Insomma, anche su un tema delicato e con riflessi in campo legale, come quello della sicurezza It, pare che le aziende intendano muoversi con gli stessi stilemi utilizzati per tutto il resto dell’attività: economizzare il più possibile.


C’è anche chi, sul fronte dei vendor, sa cogliere l’opportunità e punta a fornire ciò che utilizzatori di tale stampo richiedono.


Un esempio valido è Kerio, società americana che realizza firewall per Vpn clientless e mail server software (e distribuita, tra gli altri, da Coretech) caratterizzati da semplicità d’uso, facilità nella gestione delle licenze e prezzi di partenza bassissimi. Il tool di collaboration, Mail Server 6.1, per minimo venti utenti ma scalabile fino alle migliaia, si mette addirittura in competizione con Exchange, integrando un antispam opensource, l’antivirus di McAfee e dando il clustering con replica di cartelle condivise. Il tutto, in versione base, per qualche centinaio di dollari.

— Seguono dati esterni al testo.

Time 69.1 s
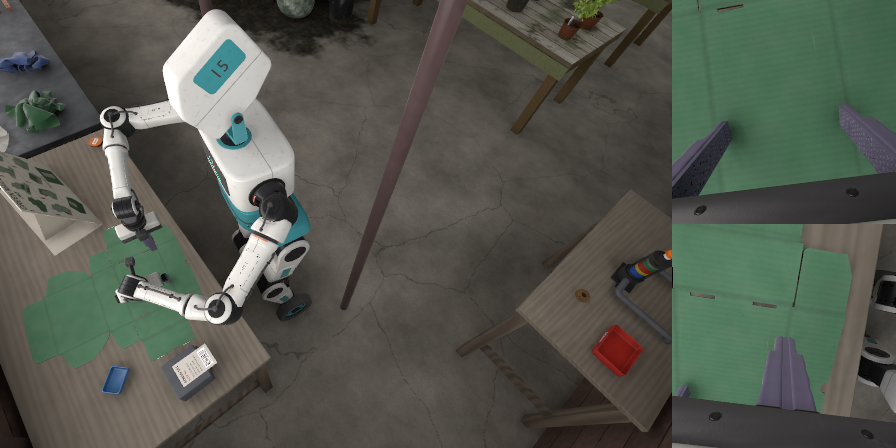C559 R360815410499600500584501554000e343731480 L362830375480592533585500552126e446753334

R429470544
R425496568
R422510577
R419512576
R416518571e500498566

E non per nulla a cui la casa californiana ha affidato il ruolo di marketing manager è un ceco, Jan Vobruba, evidentemente una persona che conosce bene i mercati dell’est europa, il cui sviluppo va costruito con la leva del prezzo, dato il costo di impresa più basso.


Quella di Kerio può essere una soluzione, con seri presupposti tecnologici, ma che comunque non può rappresentare la via definitiva alla soluzione del problema della pervasione della sicurezza It. Ovvero, la chiave di lettura del risparmio non fa cultura.